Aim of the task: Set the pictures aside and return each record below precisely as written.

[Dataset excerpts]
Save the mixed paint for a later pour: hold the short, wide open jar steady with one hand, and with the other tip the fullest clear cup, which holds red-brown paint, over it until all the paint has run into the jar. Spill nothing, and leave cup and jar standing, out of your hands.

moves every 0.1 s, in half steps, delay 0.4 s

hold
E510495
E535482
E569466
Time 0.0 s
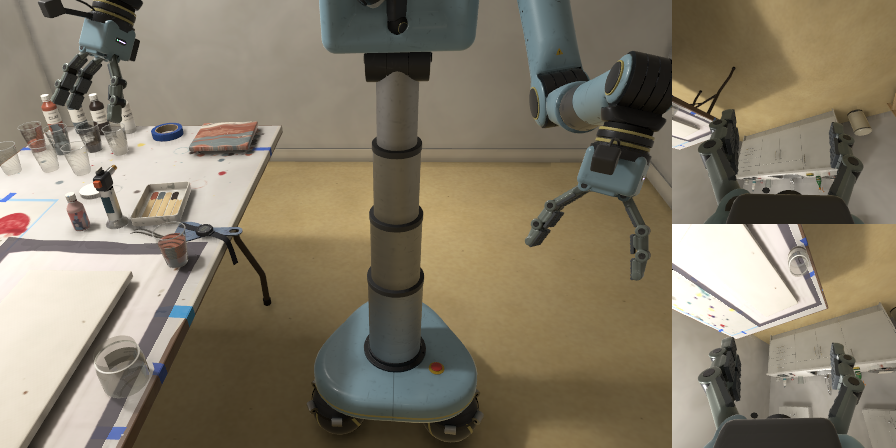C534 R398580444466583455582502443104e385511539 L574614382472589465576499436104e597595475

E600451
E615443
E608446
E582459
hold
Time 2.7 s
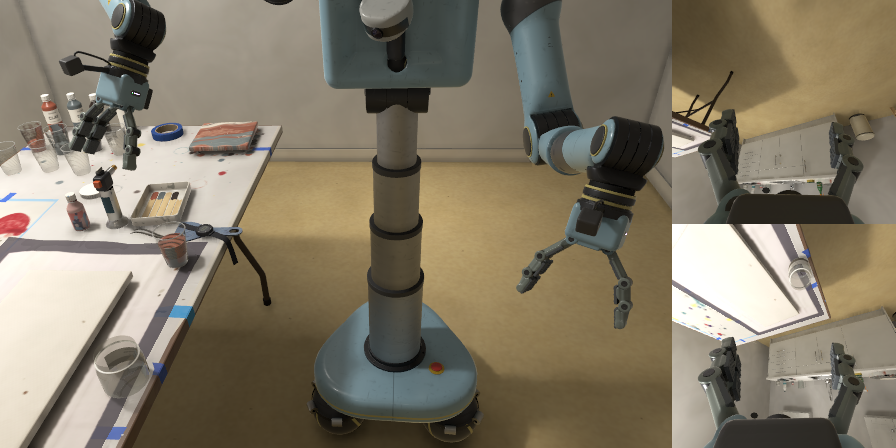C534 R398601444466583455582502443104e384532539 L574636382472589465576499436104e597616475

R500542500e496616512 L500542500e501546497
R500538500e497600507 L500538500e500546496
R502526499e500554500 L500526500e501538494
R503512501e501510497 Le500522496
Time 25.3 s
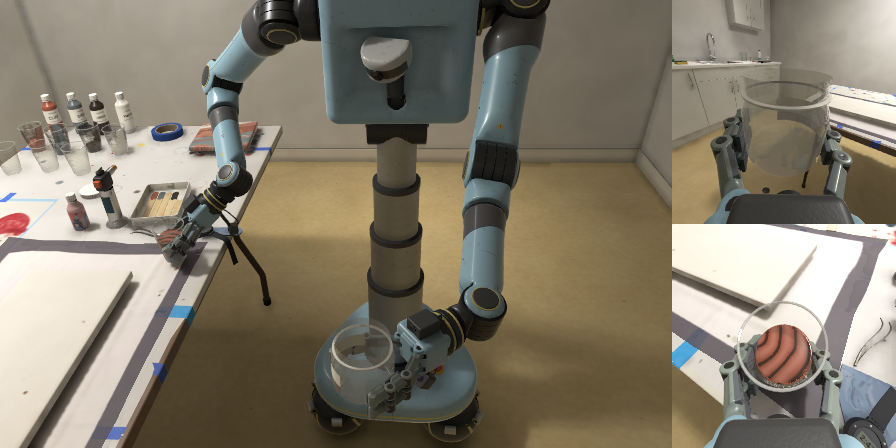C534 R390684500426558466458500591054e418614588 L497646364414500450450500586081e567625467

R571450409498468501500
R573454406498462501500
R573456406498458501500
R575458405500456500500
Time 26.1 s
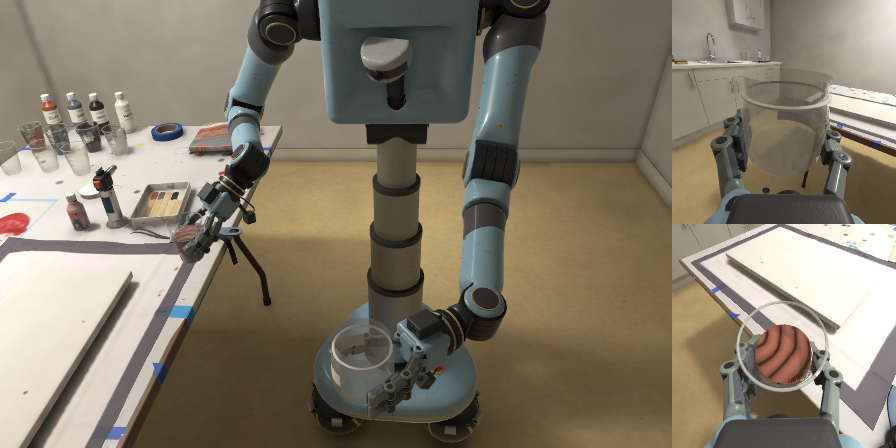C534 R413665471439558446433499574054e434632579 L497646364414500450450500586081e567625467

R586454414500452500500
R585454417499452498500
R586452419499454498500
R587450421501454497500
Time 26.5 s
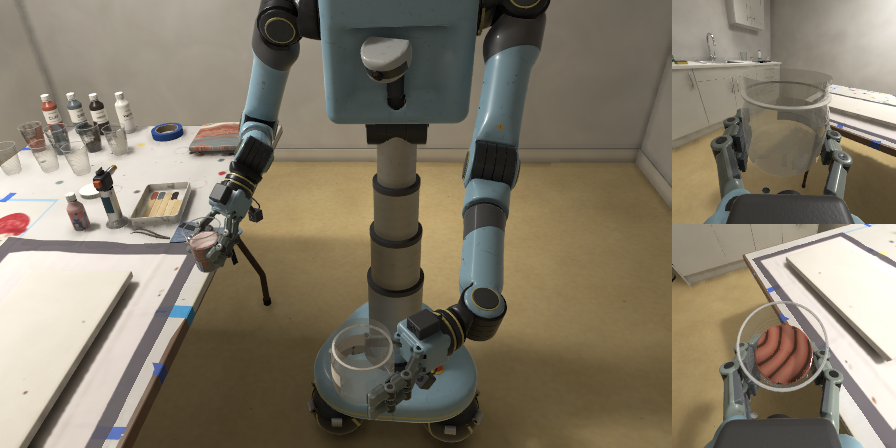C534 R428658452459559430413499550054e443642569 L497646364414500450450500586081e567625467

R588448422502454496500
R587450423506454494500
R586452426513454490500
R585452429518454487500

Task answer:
Save the mixed paint for a later pour: hold the short, wide open jar steady with one hand, and with the other tip the fullest clear cup, which holds red-brown paint, over it until all the paint has run into the jar. Spill nothing, and leave cup and jar standing, out of your hands.

moves every 0.1 s, in half steps, delay 0.4 s

hold
E510495
E535482
E569466
Time 0.0 s
C534 R398580444466583455582502443104e385511539 L574614382472589465576499436104e597595475

E600451
E615443
E608446
E582459
hold
Time 2.7 s
C534 R398601444466583455582502443104e384532539 L574636382472589465576499436104e597616475

R500542500e496616512 L500542500e501546497
R500538500e497600507 L500538500e500546496
R502526499e500554500 L500526500e501538494
R503512501e501510497 Le500522496
Time 25.3 s
C534 R390684500426558466458500591054e418614588 L497646364414500450450500586081e567625467

R571450409498468501500
R573454406498462501500
R573456406498458501500
R575458405500456500500
Time 26.1 s
C534 R413665471439558446433499574054e434632579 L497646364414500450450500586081e567625467

R586454414500452500500
R585454417499452498500
R586452419499454498500
R587450421501454497500
Time 26.5 s
C534 R428658452459559430413499550054e443642569 L497646364414500450450500586081e567625467

R588448422502454496500
R587450423506454494500
R586452426513454490500
R585452429518454487500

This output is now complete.